Sie hat ihre Knochen lange genug hingehalten – für Deutschland und den TV Wattenscheid; nun ist Schluss. Esther Cremer, viele Jahre die dominierende Figur auf der Stadionrunde, beendet mit vielen Titeln und Medaillen ihre Karriere.
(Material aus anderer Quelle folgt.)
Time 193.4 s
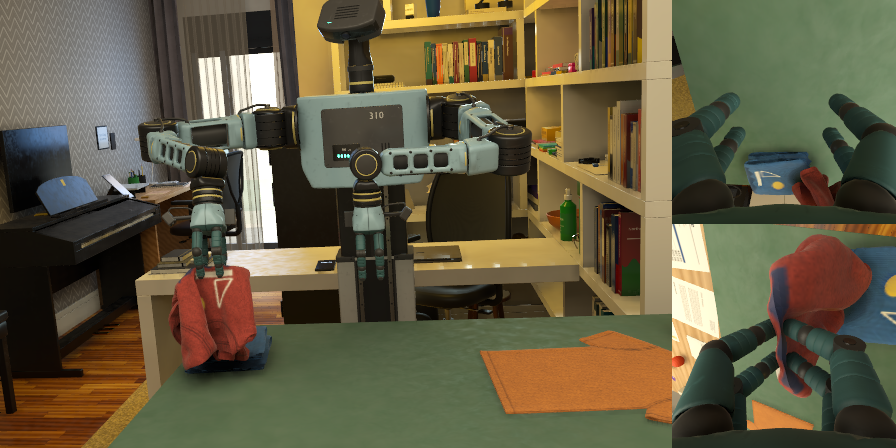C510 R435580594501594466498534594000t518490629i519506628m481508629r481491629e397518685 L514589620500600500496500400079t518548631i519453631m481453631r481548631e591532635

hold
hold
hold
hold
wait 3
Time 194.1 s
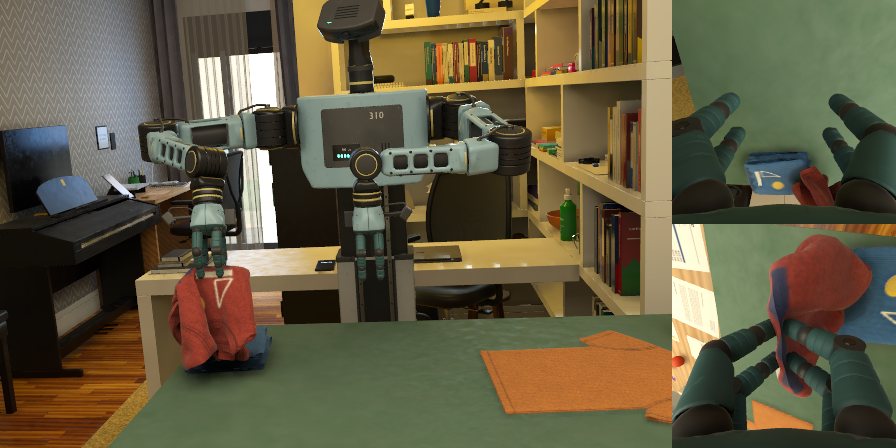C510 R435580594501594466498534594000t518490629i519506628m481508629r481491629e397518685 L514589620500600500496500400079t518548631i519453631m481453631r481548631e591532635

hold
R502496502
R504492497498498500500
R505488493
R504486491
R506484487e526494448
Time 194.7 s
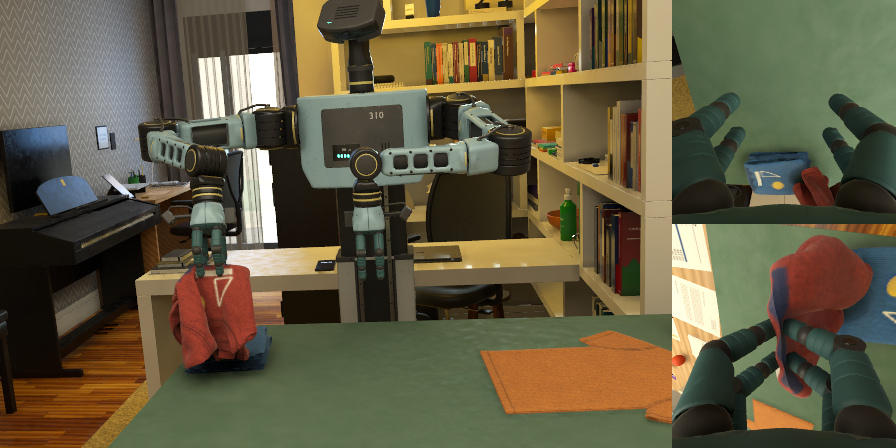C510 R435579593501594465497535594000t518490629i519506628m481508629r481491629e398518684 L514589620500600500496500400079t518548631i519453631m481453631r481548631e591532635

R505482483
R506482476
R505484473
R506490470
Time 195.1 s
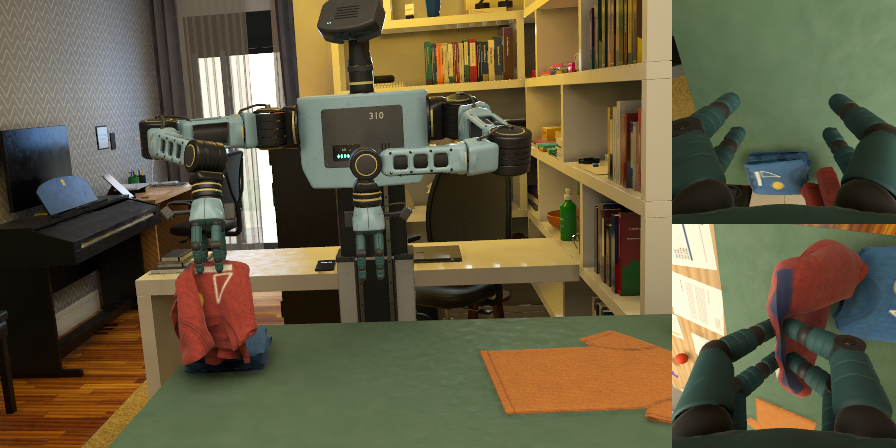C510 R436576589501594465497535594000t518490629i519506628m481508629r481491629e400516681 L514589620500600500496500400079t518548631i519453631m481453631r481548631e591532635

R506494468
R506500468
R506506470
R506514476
In den letzten zwei Jahren prägte eine schwere Fußverletzung ihren Alltag, eine Entzündung an der Plantarsehne ließ Esther Cremer nicht wieder auf die Beine kommen. Bei den Deutschen Meisterschaften in Kassel stellte sie sich noch einmal hin und fegte los wie in alten Zeiten. Doch sie hielt nur 200 Meter durch und musste aufgeben. Ein bitteres Ende, das dennoch für den unglaublichen Kampfgeist der Wattenscheider 400-Meter-Läuferin spricht. „Ich wollte ja noch diese eine Saison laufen, aber nach Kassel war ich doch ein bisschen verunsichert“, sagt Cremer heute rückblickend. So wollte sie eigentlich nicht aufhören. Im Sommerurlaub ist dann aber doch die Entscheidung gereift, den endgültigen Schlussstrich zu ziehen. „Es war jetzt der richtige Zeitpunkt“, erklärt Esther Cremer nach zehn Jahren beim TV Wattenscheid 01. Sie spricht von Erleichterung – als sei nun auch eine Last von ihr abgefallen. Wenn man immer 100 Prozent gibt, hinterlässt das Spuren. Im Kopf wie im Körper: „Ich habe jetzt den ganzen Stress nicht mehr, bin ein bisschen freier. Die Therapie für den Fuß habe ich aber trotzdem zu Ende gebracht, jetzt kann ich endlich wieder normal laufen gehen.“ Und das tut sie auch weiterhin. Der Plan: „Zwei- bis dreimal in der Woche werde ich schon beim TV Wattenscheid vorbeischauen. Sonst würde ich meine Gruppe auch zu sehr vermissen.“ Der Leichtathletik will sie treu bleiben, den TV 01 will sie unterstützen – auch wenn eins klar scheint: Der Trainerjob ist wohl eher nichts für die 28-Jährige.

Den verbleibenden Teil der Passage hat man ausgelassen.